Base Environment Guide

The base environment serves as the foundation configuration for any kedro project. It contains shared configuration that is common across all environments and defines the core data paths, data source versions, and default settings. To get a good understanding of the pipeline, you need to have a good understanding of the base environment.

Key Configuration Files

The base globals.yml contains essential configuration that other environments inherit and potentially override. It includes versions of the KG that should be used, GCS buckets, and paths that are then used throughout the data catalog:

# Core data source versions
data_sources:
  rtx_kg2:
    version: v2.10.0_validated
  robokop:
    version: 30fd1bfc18cd5ccb
  spoke:
    version: V5.2
  # ... other data sources

# Default GCS bucket configuration
dev_gcs_bucket: gs://mtrx-us-central1-hub-dev-storage
prod_gcs_bucket: gs://mtrx-us-central1-hub-prod-storage
# Public GCS bucket for public datasets
public_gcs_bucket: gs://data.dev.everycure.org

# Environment variable defaults for local development
neo4j:
  host: ${oc.env:NEO4J_HOST,bolt://127.0.0.1:7687}
  user: ${oc.env:NEO4J_USER,neo4j}
  password: ${oc.env:NEO4J_PASSWORD,admin}

Data Catalog Pathways

As you probably noticed, the base catalog is almost fully local. The only non-local dependency is reading the raw data which is stored in our GCS bucket - all other intermediate and final data products are stored within respective directories in the data directory.
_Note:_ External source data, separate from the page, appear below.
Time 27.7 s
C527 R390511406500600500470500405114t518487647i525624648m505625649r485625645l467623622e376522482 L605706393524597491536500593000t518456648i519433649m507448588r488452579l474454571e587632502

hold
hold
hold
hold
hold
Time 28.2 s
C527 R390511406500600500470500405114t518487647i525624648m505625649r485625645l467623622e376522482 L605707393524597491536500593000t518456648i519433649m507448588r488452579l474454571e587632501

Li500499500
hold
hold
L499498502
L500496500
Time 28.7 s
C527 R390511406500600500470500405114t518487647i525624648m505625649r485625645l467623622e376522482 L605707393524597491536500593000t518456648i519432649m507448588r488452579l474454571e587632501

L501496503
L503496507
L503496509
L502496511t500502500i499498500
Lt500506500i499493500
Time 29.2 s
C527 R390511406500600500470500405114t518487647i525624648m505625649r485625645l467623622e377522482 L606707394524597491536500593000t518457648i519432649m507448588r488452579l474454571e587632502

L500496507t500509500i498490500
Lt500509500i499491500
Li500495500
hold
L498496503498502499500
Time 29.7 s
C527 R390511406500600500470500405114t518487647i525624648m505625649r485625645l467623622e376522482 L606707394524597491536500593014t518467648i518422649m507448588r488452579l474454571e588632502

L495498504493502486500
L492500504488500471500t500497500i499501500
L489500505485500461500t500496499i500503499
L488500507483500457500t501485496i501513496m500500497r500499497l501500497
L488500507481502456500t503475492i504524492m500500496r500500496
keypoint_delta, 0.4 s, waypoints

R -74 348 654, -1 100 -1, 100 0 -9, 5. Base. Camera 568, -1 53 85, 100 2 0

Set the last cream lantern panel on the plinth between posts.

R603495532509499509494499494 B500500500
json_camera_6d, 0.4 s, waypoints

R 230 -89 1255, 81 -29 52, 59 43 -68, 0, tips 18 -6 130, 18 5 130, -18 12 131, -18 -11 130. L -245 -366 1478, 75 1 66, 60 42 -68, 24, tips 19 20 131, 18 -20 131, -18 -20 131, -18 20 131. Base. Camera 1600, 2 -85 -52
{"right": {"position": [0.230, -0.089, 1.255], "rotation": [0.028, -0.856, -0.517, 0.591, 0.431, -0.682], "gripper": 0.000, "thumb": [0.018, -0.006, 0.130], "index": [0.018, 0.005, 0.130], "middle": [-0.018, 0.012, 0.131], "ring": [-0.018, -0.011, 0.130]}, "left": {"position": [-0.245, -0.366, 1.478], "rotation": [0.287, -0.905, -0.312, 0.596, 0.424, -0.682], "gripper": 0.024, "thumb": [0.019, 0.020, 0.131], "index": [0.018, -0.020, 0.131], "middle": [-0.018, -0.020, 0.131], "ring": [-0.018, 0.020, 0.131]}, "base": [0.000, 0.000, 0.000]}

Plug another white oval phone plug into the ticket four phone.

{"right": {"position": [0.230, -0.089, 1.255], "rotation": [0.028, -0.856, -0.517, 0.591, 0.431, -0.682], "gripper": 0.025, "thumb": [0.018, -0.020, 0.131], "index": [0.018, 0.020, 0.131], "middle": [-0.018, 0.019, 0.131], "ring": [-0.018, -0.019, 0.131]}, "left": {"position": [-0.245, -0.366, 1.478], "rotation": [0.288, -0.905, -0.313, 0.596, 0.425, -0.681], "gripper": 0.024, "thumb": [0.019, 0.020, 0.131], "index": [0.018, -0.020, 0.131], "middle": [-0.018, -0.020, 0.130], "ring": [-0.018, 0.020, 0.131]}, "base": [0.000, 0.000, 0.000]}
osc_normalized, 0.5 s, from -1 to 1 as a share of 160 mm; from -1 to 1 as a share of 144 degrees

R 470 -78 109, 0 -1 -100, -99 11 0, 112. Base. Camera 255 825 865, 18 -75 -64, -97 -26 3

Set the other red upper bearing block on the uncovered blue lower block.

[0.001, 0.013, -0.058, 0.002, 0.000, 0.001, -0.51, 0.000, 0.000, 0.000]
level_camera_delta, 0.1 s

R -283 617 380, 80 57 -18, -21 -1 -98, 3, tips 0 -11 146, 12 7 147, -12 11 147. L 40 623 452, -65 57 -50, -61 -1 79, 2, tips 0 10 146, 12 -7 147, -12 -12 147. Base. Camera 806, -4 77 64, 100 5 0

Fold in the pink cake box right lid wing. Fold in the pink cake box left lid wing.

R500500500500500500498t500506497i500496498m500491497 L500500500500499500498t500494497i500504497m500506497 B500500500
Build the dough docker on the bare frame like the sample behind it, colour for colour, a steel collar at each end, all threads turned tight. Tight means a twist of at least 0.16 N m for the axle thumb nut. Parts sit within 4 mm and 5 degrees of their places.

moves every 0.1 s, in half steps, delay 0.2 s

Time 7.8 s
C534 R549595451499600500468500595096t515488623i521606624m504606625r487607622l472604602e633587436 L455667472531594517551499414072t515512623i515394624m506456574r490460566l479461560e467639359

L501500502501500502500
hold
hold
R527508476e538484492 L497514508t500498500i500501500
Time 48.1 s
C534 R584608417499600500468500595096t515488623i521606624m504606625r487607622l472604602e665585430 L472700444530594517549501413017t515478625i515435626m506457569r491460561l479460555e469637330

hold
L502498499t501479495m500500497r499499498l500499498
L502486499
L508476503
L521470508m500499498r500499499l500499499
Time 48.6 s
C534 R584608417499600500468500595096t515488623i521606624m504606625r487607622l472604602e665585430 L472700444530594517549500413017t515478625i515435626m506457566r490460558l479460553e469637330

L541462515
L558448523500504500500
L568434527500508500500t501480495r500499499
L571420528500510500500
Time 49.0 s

This means that you can easily reproduce base matrix pipeline on your local system.

Data Path Structure

The matrix project uses different data paths depending on the type and accessibility of the data:

Raw Data Paths

raw: Points to the dev bucket (gs://mtrx-us-central1-hub-dev-storage/data/01_RAW/) for general raw KG data
raw_private: Points to the prod bucket (gs://mtrx-us-central1-hub-prod-storage/data/01_RAW/) for private datasets (e.g., SPOKE, Embiology)
raw_public: Points to the public bucket (gs://data.dev.everycure.org/data/01_RAW/) for publicly accessible data sources (e.g., RTX-KG2, Robokop, Ground Truth)

This separation ensures that: - Public data sources are available through the public data zone - Private datasets remain secure in the production environment - Development datasets can be accessed without production credentials

Path Configuration

All paths are configured in globals.yml and referenced throughout the data catalog using template variables like ${globals:paths.raw_public}.

MLFlow and Spark

You will also notice mlflow.yaml and spark.yaml files in the config.

MLFlow is a common experiment tracking tool for registering metrics and parameters for specific runs. MLFlow dependency is disabled in the base environment and we only use it for cloud environment for experiment tracking purposes. Whilst it is possible to enable it through .env file, we do not recommend it as there are potential issues when switching between different environments (hence we limit it only to cloud)

Spark configuration file contains parameters for optimizing your spark JVM system which is required for any environment.